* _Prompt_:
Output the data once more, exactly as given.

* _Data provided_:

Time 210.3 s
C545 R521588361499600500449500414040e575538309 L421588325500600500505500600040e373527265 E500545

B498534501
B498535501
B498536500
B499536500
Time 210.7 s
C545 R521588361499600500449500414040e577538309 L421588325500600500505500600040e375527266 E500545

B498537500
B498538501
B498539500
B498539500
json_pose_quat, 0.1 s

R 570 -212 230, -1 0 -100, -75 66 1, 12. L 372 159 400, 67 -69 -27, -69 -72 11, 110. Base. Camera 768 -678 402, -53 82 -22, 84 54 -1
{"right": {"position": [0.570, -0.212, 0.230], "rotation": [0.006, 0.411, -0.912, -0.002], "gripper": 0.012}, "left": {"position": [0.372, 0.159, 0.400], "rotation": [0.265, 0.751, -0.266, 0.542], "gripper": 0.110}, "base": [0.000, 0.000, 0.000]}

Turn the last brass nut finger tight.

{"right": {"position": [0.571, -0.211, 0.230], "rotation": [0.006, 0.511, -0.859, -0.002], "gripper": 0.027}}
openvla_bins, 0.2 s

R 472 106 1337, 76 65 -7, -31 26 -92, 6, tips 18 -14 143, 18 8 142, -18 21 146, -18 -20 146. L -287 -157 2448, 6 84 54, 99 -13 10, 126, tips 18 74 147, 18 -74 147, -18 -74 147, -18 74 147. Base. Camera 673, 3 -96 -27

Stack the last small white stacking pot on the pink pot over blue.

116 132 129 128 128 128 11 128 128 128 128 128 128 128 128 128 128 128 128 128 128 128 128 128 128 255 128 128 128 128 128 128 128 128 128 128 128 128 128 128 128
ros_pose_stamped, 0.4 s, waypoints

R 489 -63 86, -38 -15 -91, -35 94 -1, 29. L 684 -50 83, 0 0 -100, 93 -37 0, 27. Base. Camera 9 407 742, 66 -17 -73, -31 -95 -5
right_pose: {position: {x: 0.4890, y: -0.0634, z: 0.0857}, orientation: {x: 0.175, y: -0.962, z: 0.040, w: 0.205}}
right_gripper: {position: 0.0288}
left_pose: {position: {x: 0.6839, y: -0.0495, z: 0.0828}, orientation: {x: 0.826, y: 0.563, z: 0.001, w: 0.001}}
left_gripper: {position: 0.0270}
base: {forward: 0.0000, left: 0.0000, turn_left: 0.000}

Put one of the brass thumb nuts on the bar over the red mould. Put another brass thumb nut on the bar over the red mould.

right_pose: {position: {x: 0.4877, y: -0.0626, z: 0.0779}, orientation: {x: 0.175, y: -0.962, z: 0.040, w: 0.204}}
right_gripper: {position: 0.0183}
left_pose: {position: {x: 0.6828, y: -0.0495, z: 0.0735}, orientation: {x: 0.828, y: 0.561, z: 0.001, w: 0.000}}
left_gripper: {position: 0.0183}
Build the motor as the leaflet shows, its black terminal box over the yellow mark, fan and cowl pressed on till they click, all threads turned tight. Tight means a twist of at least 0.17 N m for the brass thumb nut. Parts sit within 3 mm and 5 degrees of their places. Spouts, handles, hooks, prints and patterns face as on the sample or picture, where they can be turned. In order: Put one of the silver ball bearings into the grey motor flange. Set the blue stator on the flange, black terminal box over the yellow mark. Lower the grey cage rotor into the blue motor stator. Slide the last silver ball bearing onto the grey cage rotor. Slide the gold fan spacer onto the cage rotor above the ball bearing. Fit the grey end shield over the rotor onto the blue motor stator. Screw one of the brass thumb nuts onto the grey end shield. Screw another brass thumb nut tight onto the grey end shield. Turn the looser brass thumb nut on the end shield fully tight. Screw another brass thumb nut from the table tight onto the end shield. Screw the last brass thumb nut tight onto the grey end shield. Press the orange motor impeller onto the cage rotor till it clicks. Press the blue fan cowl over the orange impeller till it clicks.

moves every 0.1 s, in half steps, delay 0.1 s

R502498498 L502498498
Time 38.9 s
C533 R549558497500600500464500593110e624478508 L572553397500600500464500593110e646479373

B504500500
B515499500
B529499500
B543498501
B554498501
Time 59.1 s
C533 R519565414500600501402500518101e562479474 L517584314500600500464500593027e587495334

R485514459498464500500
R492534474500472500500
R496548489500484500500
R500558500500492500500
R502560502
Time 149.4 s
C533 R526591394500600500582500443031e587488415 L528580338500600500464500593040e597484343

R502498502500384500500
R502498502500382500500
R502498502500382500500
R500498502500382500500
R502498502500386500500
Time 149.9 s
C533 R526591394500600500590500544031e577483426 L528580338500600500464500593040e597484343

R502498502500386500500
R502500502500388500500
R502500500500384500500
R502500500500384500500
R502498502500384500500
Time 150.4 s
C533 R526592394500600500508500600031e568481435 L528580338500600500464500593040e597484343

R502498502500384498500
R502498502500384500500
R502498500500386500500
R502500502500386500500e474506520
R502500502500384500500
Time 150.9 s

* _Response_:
Time 210.3 s
C545 R521588361499600500449500414040e575538309 L421588325500600500505500600040e373527265 E500545

B498534501
B498535501
B498536500
B499536500
Time 210.7 s
C545 R521588361499600500449500414040e577538309 L421588325500600500505500600040e375527266 E500545

B498537500
B498538501
B498539500
B498539500
json_pose_quat, 0.1 s

R 570 -212 230, -1 0 -100, -75 66 1, 12. L 372 159 400, 67 -69 -27, -69 -72 11, 110. Base. Camera 768 -678 402, -53 82 -22, 84 54 -1
{"right": {"position": [0.570, -0.212, 0.230], "rotation": [0.006, 0.411, -0.912, -0.002], "gripper": 0.012}, "left": {"position": [0.372, 0.159, 0.400], "rotation": [0.265, 0.751, -0.266, 0.542], "gripper": 0.110}, "base": [0.000, 0.000, 0.000]}

Turn the last brass nut finger tight.

{"right": {"position": [0.571, -0.211, 0.230], "rotation": [0.006, 0.511, -0.859, -0.002], "gripper": 0.027}}
openvla_bins, 0.2 s

R 472 106 1337, 76 65 -7, -31 26 -92, 6, tips 18 -14 143, 18 8 142, -18 21 146, -18 -20 146. L -287 -157 2448, 6 84 54, 99 -13 10, 126, tips 18 74 147, 18 -74 147, -18 -74 147, -18 74 147. Base. Camera 673, 3 -96 -27

Stack the last small white stacking pot on the pink pot over blue.

116 132 129 128 128 128 11 128 128 128 128 128 128 128 128 128 128 128 128 128 128 128 128 128 128 255 128 128 128 128 128 128 128 128 128 128 128 128 128 128 128
ros_pose_stamped, 0.4 s, waypoints

R 489 -63 86, -38 -15 -91, -35 94 -1, 29. L 684 -50 83, 0 0 -100, 93 -37 0, 27. Base. Camera 9 407 742, 66 -17 -73, -31 -95 -5
right_pose: {position: {x: 0.4890, y: -0.0634, z: 0.0857}, orientation: {x: 0.175, y: -0.962, z: 0.040, w: 0.205}}
right_gripper: {position: 0.0288}
left_pose: {position: {x: 0.6839, y: -0.0495, z: 0.0828}, orientation: {x: 0.826, y: 0.563, z: 0.001, w: 0.001}}
left_gripper: {position: 0.0270}
base: {forward: 0.0000, left: 0.0000, turn_left: 0.000}

Put one of the brass thumb nuts on the bar over the red mould. Put another brass thumb nut on the bar over the red mould.

right_pose: {position: {x: 0.4877, y: -0.0626, z: 0.0779}, orientation: {x: 0.175, y: -0.962, z: 0.040, w: 0.204}}
right_gripper: {position: 0.0183}
left_pose: {position: {x: 0.6828, y: -0.0495, z: 0.0735}, orientation: {x: 0.828, y: 0.561, z: 0.001, w: 0.000}}
left_gripper: {position: 0.0183}
Build the motor as the leaflet shows, its black terminal box over the yellow mark, fan and cowl pressed on till they click, all threads turned tight. Tight means a twist of at least 0.17 N m for the brass thumb nut. Parts sit within 3 mm and 5 degrees of their places. Spouts, handles, hooks, prints and patterns face as on the sample or picture, where they can be turned. In order: Put one of the silver ball bearings into the grey motor flange. Set the blue stator on the flange, black terminal box over the yellow mark. Lower the grey cage rotor into the blue motor stator. Slide the last silver ball bearing onto the grey cage rotor. Slide the gold fan spacer onto the cage rotor above the ball bearing. Fit the grey end shield over the rotor onto the blue motor stator. Screw one of the brass thumb nuts onto the grey end shield. Screw another brass thumb nut tight onto the grey end shield. Turn the looser brass thumb nut on the end shield fully tight. Screw another brass thumb nut from the table tight onto the end shield. Screw the last brass thumb nut tight onto the grey end shield. Press the orange motor impeller onto the cage rotor till it clicks. Press the blue fan cowl over the orange impeller till it clicks.

moves every 0.1 s, in half steps, delay 0.1 s

R502498498 L502498498
Time 38.9 s
C533 R549558497500600500464500593110e624478508 L572553397500600500464500593110e646479373

B504500500
B515499500
B529499500
B543498501
B554498501
Time 59.1 s
C533 R519565414500600501402500518101e562479474 L517584314500600500464500593027e587495334

R485514459498464500500
R492534474500472500500
R496548489500484500500
R500558500500492500500
R502560502
Time 149.4 s
C533 R526591394500600500582500443031e587488415 L528580338500600500464500593040e597484343

R502498502500384500500
R502498502500382500500
R502498502500382500500
R500498502500382500500
R502498502500386500500
Time 149.9 s
C533 R526591394500600500590500544031e577483426 L528580338500600500464500593040e597484343

R502498502500386500500
R502500502500388500500
R502500500500384500500
R502500500500384500500
R502498502500384500500
Time 150.4 s
C533 R526592394500600500508500600031e568481435 L528580338500600500464500593040e597484343

R502498502500384498500
R502498502500384500500
R502498500500386500500
R502500502500386500500e474506520
R502500502500384500500
Time 150.9 s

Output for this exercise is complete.